Avery flexed her biceps much as her father had that morning. “Small, but mighty.”

“He hits below the belt,” Ryder snarled as he came through. “You’re raising a ball-puncher,” he said to Clare.

“Beat you?”

“In three rounds—but he cheats.” Ryder opened the fridge for a beer, frowned. “What’s this fancy deal in here?”

“Trifle.” Hope reached around him, took out a vegetable crudités.

“A trifle of what? Looks pretty big to me.”

“It’s a dessert, a double chocolate trifle. Here, you can take this downstairs.”
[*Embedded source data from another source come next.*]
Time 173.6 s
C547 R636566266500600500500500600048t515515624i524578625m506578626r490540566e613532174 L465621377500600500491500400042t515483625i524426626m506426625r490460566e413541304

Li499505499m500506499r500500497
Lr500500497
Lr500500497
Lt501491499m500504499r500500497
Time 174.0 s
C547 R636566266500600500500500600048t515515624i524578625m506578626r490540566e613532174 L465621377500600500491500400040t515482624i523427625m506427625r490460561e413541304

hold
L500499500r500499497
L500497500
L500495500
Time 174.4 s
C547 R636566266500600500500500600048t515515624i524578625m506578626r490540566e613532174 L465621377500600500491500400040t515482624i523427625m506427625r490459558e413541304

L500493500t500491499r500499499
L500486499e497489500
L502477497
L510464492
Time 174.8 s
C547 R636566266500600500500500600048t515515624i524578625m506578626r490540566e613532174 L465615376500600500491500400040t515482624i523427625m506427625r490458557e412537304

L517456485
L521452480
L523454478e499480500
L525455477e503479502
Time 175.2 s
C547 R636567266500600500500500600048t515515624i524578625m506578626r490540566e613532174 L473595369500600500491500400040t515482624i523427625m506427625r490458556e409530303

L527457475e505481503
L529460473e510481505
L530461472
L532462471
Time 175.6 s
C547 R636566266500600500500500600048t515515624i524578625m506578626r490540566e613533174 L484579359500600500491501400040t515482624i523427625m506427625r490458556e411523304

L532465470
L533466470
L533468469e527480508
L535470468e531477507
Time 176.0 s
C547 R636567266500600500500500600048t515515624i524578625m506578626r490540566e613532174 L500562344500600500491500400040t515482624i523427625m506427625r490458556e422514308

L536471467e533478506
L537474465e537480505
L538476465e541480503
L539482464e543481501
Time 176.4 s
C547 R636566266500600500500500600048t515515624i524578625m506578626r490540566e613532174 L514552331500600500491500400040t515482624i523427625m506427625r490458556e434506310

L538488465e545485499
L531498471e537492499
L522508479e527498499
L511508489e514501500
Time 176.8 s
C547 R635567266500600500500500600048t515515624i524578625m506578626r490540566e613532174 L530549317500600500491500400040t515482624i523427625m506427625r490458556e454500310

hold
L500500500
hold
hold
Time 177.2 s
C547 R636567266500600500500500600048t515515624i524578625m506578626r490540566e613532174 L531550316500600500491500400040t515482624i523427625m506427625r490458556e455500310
He gave it the same suspicious sneer he’d given the trifle. “Kids don’t want carrots and celery and crap. They want chips—and the runt likes salsa. Hotter the better.”

“They’re having carrots and celery and crap,” Clare told him. “And Murphy’s not having hot salsa and taco chips before dinner.”

“Neither are you.” Justine didn’t spare him a glance as she checked her ham. “Owen, grab those pot holders and take this out for me. It’s heavy. Clare, the oven’s yours.”

“How soon do we eat actual food?” Ryder qualified.

“About an hour and a half.”

“We’re men. Boxing, skiing, alien-fighting, football-playing, race car–driving men. We need real food now.”

“Appetizers in thirty,” Avery called out and snagged his attention.

“You making some of the stuff you make?”

“I am.”

“Okay.” He took the tray, his beer, started back downstairs. “Why do they call it trifle when it’s big?”

“I’ll look that up,” Hope promised.

“Do that. Come on, Dumbass. This is all we’re going to get.”

A little mournfully, the dog followed Ryder down where Harry’s latest cheer burst out. “Still number one!”

“All right, taking five.” Avery pulled off her bib apron, tossed it aside. “Somebody needs a spanking.” After rolling her shoulders, she marched downstairs.

And marched back up five minutes later with Harry’s catcalls ringing behind her. “He beat the crap out of me.”

She paused for a moment, scanned the kitchen, the women, the movements, heard her father’s big belly laugh rise up the stairs, and Justine’s and Carolee’s voices from the dining room.

She slipped out to the living room, still disordered from the morning. Open gifts scattered under the tree shining in the window. Justine’s dog Cus sprawled on his back, feet in the air as he caught a nap in front of the simmering fire.

The ruckus from the family room rumbled under her feet like a minor earthquake.

“Something wrong?” Owen asked her, and she turned.

And she smiled as she crossed to him, slid her arms around him. Laid her head on his chest. “No. Everything’s right. Everything’s exactly right.”